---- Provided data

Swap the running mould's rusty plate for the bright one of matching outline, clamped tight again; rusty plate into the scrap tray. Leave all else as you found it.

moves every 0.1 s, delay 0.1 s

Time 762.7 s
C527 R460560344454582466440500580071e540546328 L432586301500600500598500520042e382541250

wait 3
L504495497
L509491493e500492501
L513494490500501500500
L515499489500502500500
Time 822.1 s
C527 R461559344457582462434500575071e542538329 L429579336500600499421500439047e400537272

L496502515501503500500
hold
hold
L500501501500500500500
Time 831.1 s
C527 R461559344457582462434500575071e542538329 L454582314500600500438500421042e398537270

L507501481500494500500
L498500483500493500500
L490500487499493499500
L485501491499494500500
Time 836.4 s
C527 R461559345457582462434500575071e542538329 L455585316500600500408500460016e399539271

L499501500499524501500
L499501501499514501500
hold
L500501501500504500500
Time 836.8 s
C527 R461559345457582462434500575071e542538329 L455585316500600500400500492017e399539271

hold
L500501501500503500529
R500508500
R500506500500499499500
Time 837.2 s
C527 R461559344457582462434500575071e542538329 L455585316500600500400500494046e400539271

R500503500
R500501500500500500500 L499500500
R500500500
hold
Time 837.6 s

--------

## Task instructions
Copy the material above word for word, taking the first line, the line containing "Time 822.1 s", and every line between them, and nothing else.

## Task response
Swap the running mould's rusty plate for the bright one of matching outline, clamped tight again; rusty plate into the scrap tray. Leave all else as you found it.

moves every 0.1 s, delay 0.1 s

Time 762.7 s
C527 R460560344454582466440500580071e540546328 L432586301500600500598500520042e382541250

wait 3
L504495497
L509491493e500492501
L513494490500501500500
L515499489500502500500
Time 822.1 s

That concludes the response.